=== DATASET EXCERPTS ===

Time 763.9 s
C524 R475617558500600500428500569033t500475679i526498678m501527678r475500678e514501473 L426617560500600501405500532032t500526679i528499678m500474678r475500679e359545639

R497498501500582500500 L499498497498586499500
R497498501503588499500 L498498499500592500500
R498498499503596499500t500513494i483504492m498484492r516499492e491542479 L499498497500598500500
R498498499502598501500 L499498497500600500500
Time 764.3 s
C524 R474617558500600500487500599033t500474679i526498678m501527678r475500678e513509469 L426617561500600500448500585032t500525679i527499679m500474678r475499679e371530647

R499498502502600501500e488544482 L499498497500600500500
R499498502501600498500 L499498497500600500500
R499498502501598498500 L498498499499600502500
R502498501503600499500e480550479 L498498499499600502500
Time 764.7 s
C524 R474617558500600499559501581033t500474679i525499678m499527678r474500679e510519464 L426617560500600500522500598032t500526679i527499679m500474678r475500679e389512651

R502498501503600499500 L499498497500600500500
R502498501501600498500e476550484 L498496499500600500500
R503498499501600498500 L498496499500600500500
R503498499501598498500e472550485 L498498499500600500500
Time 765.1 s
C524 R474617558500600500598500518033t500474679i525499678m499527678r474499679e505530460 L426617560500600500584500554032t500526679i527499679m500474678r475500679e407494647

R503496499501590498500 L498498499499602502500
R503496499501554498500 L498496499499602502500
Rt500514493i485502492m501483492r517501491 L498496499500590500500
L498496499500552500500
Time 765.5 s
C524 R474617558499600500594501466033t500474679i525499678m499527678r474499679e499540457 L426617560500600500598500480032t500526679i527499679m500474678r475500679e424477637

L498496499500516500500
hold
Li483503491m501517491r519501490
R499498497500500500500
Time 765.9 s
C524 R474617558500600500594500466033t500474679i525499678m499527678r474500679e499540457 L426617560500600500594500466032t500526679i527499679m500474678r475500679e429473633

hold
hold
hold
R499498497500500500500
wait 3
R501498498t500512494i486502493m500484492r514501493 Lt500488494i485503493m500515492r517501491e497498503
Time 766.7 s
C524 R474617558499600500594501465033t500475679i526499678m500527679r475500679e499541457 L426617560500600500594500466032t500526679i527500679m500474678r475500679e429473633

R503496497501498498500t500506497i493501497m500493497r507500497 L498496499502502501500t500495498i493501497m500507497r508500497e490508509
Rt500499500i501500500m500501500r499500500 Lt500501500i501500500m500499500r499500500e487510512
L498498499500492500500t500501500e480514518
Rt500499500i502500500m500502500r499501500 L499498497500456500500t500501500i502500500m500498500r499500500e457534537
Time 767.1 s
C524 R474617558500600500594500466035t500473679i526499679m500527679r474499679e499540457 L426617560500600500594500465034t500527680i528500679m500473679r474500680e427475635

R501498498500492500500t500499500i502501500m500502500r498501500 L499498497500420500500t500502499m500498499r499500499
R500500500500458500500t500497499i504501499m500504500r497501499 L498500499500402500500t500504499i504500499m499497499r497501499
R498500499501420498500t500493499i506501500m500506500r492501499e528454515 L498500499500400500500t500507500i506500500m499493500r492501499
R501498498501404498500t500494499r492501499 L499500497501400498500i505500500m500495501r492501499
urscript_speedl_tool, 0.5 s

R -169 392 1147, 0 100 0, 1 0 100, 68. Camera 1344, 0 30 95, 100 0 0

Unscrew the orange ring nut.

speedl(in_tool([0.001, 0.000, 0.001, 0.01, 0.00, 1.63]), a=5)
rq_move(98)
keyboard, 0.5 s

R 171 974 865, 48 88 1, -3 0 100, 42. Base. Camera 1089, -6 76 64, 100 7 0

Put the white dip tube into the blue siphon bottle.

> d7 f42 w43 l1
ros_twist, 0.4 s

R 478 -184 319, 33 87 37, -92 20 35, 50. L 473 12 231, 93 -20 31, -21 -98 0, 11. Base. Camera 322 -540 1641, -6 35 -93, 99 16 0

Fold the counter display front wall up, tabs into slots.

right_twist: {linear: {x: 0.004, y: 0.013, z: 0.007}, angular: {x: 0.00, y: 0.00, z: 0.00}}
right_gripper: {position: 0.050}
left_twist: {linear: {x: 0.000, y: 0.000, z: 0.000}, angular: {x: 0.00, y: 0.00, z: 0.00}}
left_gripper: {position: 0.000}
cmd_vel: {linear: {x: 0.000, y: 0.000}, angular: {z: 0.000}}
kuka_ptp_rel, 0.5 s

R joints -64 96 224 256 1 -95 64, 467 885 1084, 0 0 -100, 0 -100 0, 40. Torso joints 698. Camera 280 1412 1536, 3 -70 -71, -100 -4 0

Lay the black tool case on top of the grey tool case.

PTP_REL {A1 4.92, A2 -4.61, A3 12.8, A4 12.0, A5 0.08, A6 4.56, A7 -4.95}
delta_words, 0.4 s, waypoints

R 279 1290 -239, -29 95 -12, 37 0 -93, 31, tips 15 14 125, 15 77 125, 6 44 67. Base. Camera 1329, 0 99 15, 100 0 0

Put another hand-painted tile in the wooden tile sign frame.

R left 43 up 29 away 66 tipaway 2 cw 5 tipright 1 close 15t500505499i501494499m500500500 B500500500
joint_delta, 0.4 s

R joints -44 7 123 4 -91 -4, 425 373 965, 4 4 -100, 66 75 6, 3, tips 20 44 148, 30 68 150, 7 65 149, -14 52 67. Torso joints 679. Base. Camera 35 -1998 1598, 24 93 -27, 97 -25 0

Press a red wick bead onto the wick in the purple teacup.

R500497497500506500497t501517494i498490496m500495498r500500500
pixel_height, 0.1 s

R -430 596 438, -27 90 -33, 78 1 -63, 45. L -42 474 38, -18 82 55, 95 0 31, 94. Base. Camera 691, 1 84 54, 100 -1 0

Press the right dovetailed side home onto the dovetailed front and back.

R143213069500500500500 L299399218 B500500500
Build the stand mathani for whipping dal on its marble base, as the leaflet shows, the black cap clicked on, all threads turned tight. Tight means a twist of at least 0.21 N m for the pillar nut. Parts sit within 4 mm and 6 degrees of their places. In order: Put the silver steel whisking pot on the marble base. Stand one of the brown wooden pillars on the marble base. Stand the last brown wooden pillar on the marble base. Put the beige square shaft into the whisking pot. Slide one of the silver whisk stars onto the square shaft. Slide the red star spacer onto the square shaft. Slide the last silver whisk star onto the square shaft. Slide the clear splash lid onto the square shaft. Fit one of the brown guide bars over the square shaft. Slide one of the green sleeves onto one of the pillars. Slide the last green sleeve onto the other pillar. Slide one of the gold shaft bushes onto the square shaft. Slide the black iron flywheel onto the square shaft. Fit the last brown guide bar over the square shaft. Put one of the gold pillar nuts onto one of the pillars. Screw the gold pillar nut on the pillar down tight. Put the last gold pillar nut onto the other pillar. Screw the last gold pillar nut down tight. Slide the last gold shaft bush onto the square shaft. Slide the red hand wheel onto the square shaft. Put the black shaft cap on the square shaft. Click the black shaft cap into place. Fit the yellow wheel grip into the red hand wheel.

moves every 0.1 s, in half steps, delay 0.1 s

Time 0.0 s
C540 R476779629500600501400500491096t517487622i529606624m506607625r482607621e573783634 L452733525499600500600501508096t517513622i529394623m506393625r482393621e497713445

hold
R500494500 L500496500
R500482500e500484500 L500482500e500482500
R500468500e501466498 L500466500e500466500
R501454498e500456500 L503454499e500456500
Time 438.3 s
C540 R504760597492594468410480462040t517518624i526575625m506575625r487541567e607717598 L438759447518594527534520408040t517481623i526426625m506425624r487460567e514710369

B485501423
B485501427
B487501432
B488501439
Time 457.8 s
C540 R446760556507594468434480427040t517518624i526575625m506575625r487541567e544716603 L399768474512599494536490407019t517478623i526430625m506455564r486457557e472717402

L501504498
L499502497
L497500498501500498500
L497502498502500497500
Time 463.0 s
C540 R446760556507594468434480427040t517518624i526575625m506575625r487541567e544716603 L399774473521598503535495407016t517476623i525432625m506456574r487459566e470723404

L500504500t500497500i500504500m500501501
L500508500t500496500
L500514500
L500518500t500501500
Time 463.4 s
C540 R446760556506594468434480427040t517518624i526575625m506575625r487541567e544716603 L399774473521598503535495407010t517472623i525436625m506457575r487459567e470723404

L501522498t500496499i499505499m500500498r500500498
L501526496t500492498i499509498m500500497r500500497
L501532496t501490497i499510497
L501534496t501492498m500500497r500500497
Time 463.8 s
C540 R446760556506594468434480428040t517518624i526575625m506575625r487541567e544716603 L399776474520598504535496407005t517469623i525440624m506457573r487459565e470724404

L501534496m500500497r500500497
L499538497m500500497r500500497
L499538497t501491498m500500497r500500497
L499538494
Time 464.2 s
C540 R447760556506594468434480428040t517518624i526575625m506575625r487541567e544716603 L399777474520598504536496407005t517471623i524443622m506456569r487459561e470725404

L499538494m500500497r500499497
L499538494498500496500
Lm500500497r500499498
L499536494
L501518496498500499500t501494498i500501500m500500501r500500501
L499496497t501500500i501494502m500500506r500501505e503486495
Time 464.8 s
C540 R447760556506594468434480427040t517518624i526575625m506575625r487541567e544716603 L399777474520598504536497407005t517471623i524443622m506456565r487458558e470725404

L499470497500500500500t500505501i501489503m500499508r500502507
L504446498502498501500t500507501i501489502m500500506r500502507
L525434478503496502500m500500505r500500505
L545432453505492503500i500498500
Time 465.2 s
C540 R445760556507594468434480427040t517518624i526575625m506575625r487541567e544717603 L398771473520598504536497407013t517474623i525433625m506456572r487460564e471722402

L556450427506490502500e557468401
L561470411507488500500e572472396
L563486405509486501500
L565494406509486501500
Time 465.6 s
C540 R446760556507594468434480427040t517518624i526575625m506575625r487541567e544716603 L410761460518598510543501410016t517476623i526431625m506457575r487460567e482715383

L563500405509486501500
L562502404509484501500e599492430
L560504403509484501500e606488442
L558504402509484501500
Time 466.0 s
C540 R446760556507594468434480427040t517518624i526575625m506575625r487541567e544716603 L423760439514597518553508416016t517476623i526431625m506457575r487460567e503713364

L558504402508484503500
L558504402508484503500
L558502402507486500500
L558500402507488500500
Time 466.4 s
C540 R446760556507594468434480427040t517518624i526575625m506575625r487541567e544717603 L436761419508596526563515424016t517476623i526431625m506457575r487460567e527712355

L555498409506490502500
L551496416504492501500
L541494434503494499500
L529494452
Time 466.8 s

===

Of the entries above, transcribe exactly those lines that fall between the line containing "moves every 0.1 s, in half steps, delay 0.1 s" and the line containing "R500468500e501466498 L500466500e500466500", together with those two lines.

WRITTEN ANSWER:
moves every 0.1 s, in half steps, delay 0.1 s

Time 0.0 s
C540 R476779629500600501400500491096t517487622i529606624m506607625r482607621e573783634 L452733525499600500600501508096t517513622i529394623m506393625r482393621e497713445

hold
R500494500 L500496500
R500482500e500484500 L500482500e500482500
R500468500e501466498 L500466500e500466500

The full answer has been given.